2.  Under such rules as the commissioner adopts, use private real estate brokers to assist in any sale or long‑term lease of state land and pay, from fees collected under section 37‑107, subsection B, paragraph 1, a commission to a broker that is licensed pursuant to title 32, chapter 20 and that provides the purchaser or lessee at auction.  The purchaser or lessee at auction is not eligible to receive a commission pursuant to this subsection. A commission shall not be paid on a sale or a long‑term lease if the purchaser or lessee is a political subdivision of this state.

3.  Require a permittee, lessee or grantee to post a surety bond or any form of collateral deemed sufficient by the commissioner for performance or restoration purposes.  The commissioner shall use the proceeds of a bond or collateral only for the purposes determined at the time the bond or collateral is posted.  For agricultural lessees, the commissioner may require collateral as follows:

(a)  As security for payment of the annual assessments levied by the irrigation district in which the state land is located if the lessee has a history of late payments or defaults.  The amount of the collateral required shall not exceed the annual assessment levied by the irrigation district.

(b)  As security for payment of rent, if an extension of time for payment is requested or if the lessee has a history of late payments of rent. The collateral shall be submitted at the time any extension of time for payment is requested.  The amount of the collateral required shall not exceed the annual amount of rent for the land.

(c)  A surety bond shall be required only if the commissioner determines that other forms of collateral are insufficient.

4.  Withhold market and economic analyses, preliminary engineering, site and area studies and appraisals that are collected during the urban planning process from public viewing before they are submitted to local planning and zoning authorities.

5.  Withhold from public inspection proprietary information received during lease negotiations.  The proprietary information shall be released to public inspection unless the release may harm the competitive position of the applicant and the information could not have been obtained by other legitimate means.

6.  Issue permits for short‑term use of state land for specific purposes as prescribed by rule.

7.  Contract with a third party to sell recreational permits.  A third party under contract pursuant to this paragraph may assess a surcharge for its services as provided in the contract, in addition to the fees prescribed pursuant to section 37‑107.

8.  Close urban lands to specific uses as prescribed by rule if necessary for dust abatement, to reduce a risk from hazardous environmental conditions that pose a risk to human health or safety or for remediation purposes.

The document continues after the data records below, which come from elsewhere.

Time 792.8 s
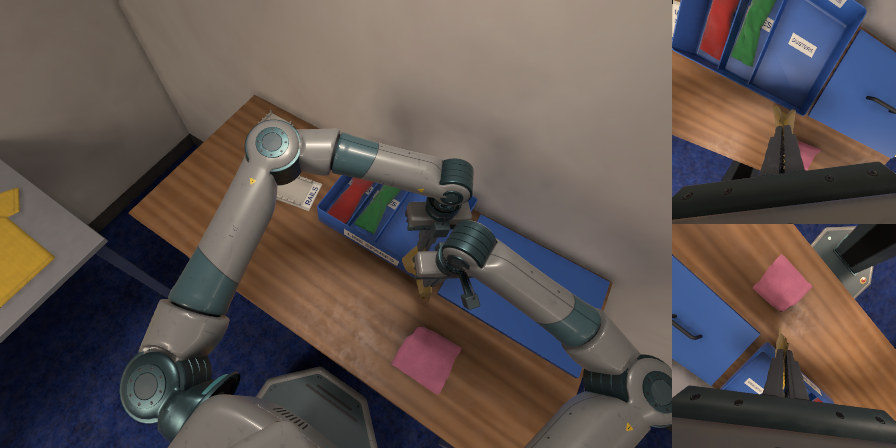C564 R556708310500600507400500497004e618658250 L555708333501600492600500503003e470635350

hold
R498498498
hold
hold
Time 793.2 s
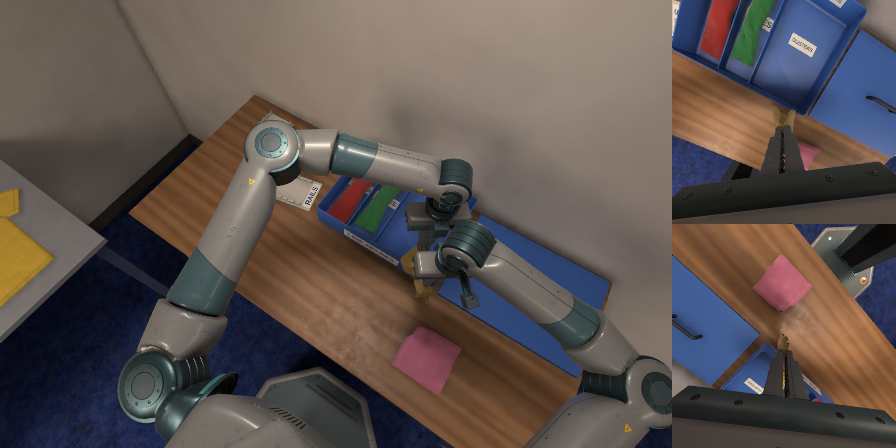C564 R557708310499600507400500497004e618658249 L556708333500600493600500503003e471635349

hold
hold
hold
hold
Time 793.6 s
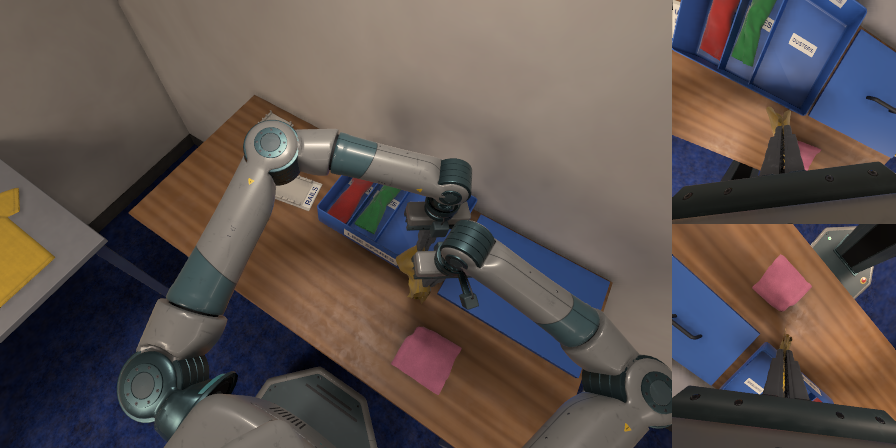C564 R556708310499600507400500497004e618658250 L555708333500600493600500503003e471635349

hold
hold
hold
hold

9.  Notwithstanding subsection A, paragraph 4 of this section, authorize, in the best interest of the trust, the extension of public services and facilities either:

(a)  That are necessary to implement plans of the local governing body, including plans adopted or amended pursuant to section 9‑461.06 or 11‑824 11‑805.

(b)  Across state lands that are either:

(i)  Classified as suitable for conservation pursuant to section 37‑312.

(ii)  Sold or leased at auction for conservation purposes.

C.  The commissioner or any deputy or employee of the department shall not have, own or acquire, directly or indirectly, any state lands or the products on any state lands, any interest in or to such lands or products, or improvements on leased state lands, or be interested in any state irrigation project affecting state lands. END_STATUTE

Sec. 33.  Repeal

Section 37‑132, Arizona Revised Statutes, as amended by Laws 2010, chapter 244, section 27, is repealed.

Sec. 34.  Retroactive application

Sections 4, 5, 6, 7, 11, 12, 13, 14, 15, 16, 17, 18, 19, 20, 21, 22, 23, 24, 25 and 26 apply retroactively to from and after June 30, 2011.

Sec. 35.  Effective date

A.  Sections 8 and 9 of this act are effective from and after August 31, 2011.

B.  Sections 2, 3, 27, 28, 29, 30, 32 and 33 of this act are effective from and after September 30, 2011.